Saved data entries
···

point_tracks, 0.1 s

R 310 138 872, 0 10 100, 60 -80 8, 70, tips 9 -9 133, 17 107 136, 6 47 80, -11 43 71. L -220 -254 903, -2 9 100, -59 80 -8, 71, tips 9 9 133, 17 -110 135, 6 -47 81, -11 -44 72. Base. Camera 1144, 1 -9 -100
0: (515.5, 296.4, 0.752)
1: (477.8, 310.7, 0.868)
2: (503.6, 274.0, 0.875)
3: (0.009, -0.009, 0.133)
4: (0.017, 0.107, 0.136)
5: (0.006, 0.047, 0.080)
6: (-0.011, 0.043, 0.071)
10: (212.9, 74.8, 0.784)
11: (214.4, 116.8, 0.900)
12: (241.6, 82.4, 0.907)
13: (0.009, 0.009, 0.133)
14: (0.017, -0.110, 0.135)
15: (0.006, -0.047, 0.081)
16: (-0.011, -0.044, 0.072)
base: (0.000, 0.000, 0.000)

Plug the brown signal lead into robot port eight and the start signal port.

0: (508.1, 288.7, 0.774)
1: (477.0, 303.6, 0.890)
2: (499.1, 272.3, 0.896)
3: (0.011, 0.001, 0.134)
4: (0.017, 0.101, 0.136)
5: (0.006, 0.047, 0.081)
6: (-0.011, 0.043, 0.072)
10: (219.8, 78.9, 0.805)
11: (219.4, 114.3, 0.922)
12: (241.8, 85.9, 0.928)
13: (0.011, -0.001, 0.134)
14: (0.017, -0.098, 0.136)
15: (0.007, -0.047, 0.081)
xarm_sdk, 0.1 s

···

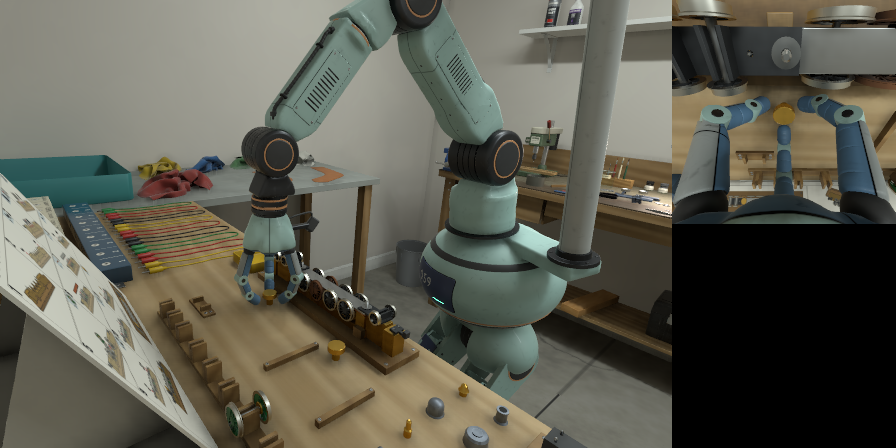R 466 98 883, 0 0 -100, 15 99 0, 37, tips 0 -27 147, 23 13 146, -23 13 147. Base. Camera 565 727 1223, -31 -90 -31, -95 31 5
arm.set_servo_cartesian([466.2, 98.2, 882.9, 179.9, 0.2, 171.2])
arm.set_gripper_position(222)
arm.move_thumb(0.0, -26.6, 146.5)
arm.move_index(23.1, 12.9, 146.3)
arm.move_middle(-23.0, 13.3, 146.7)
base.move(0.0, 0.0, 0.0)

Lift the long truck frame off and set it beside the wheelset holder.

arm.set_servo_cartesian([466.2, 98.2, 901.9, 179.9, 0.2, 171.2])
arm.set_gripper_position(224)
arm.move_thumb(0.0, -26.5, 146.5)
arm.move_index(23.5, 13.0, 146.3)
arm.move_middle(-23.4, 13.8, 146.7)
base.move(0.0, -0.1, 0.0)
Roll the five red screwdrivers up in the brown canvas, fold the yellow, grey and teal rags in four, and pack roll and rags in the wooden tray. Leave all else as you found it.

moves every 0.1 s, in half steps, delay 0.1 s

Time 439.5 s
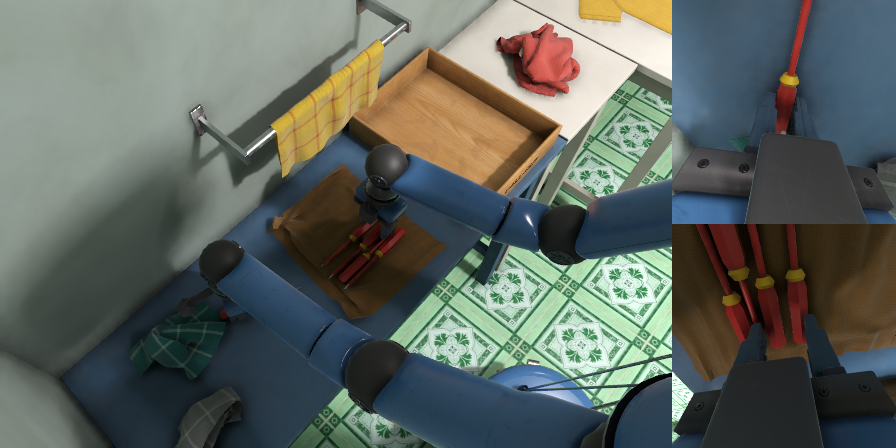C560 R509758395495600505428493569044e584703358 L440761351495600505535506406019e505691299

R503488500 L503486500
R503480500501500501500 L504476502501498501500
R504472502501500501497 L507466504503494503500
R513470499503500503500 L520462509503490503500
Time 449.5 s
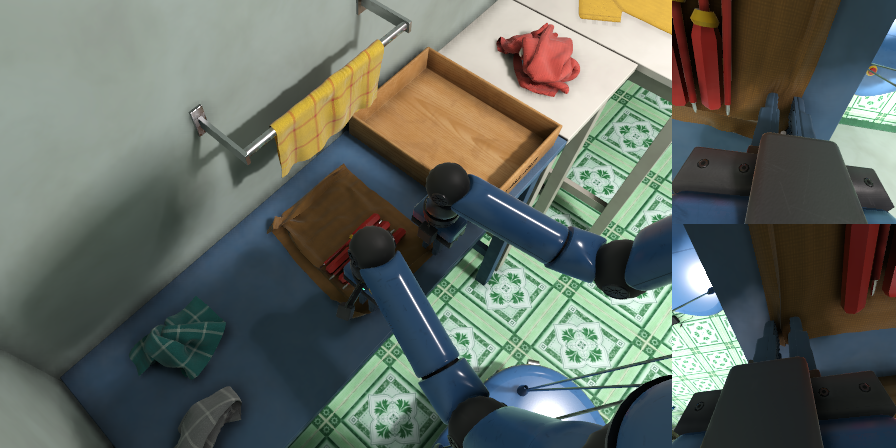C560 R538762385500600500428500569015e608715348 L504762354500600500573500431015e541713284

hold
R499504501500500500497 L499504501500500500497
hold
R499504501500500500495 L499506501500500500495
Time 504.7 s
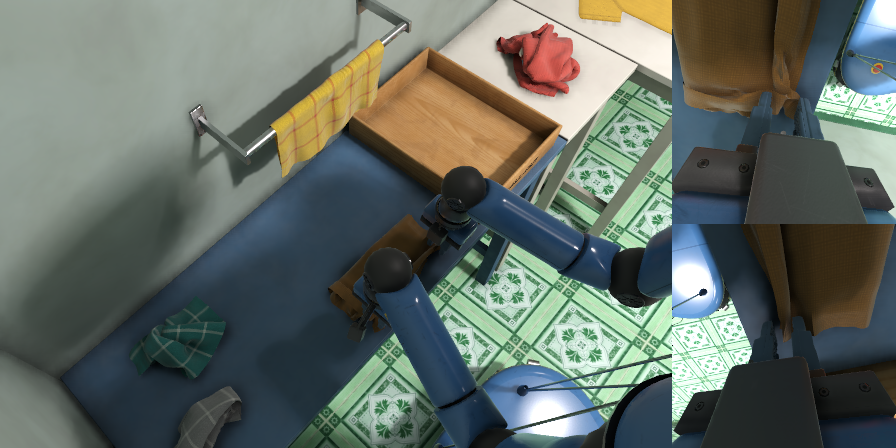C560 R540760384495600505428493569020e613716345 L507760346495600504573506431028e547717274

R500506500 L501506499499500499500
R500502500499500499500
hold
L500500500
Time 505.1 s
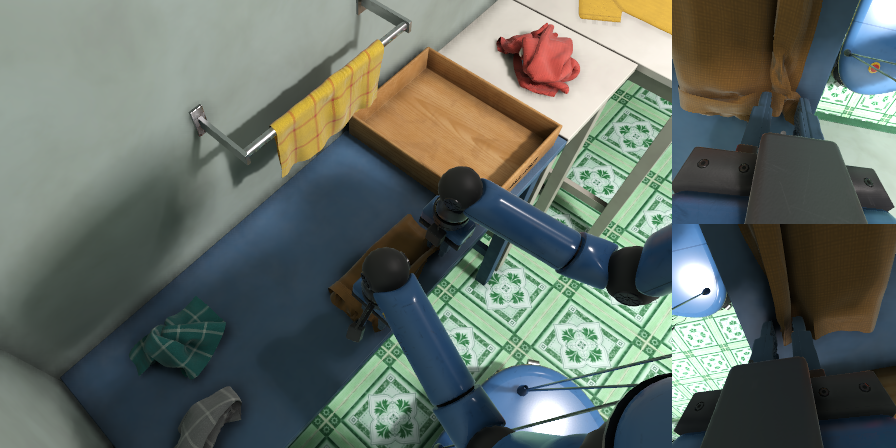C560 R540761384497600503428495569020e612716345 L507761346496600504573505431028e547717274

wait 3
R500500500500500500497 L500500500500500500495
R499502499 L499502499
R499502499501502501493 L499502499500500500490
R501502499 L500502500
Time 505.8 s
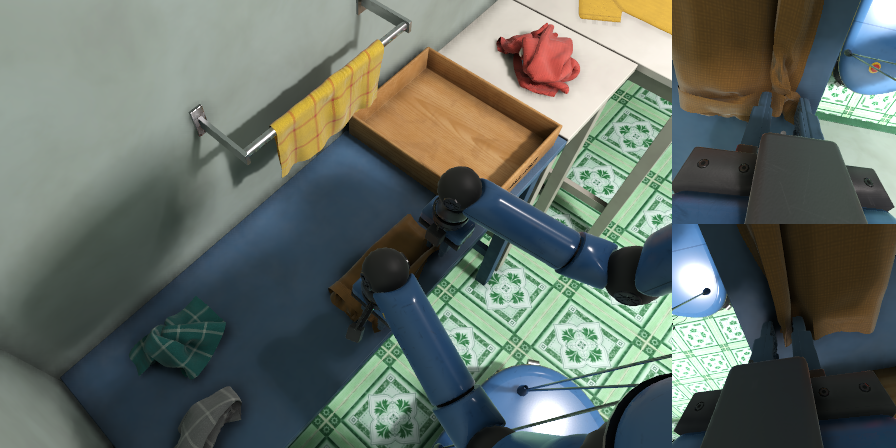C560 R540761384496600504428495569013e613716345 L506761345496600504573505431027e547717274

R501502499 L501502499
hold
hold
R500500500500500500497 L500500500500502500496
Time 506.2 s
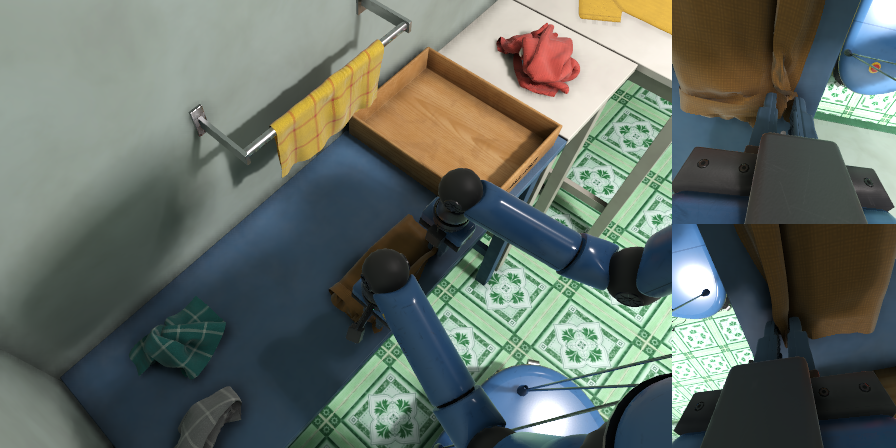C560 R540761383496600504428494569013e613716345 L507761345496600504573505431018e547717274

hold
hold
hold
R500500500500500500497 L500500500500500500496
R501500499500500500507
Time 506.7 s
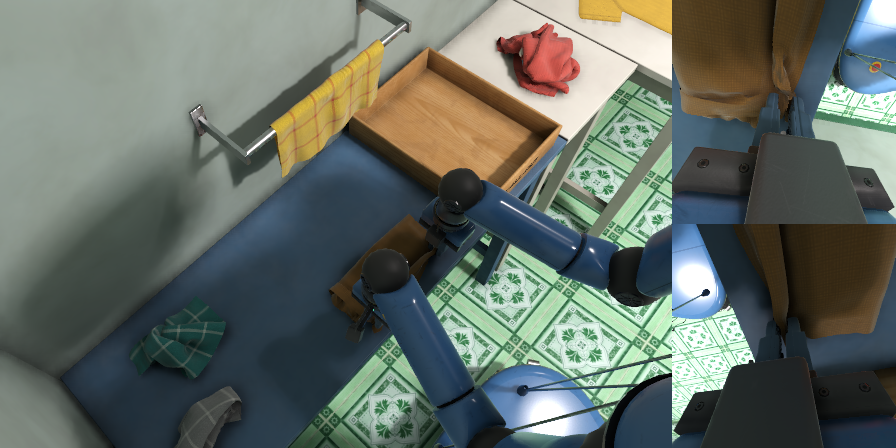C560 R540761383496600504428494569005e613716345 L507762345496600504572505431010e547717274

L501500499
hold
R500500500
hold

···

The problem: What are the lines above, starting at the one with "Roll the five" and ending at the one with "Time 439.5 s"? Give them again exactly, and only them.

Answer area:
Roll the five red screwdrivers up in the brown canvas, fold the yellow, grey and teal rags in four, and pack roll and rags in the wooden tray. Leave all else as you found it.

moves every 0.1 s, in half steps, delay 0.1 s

Time 439.5 s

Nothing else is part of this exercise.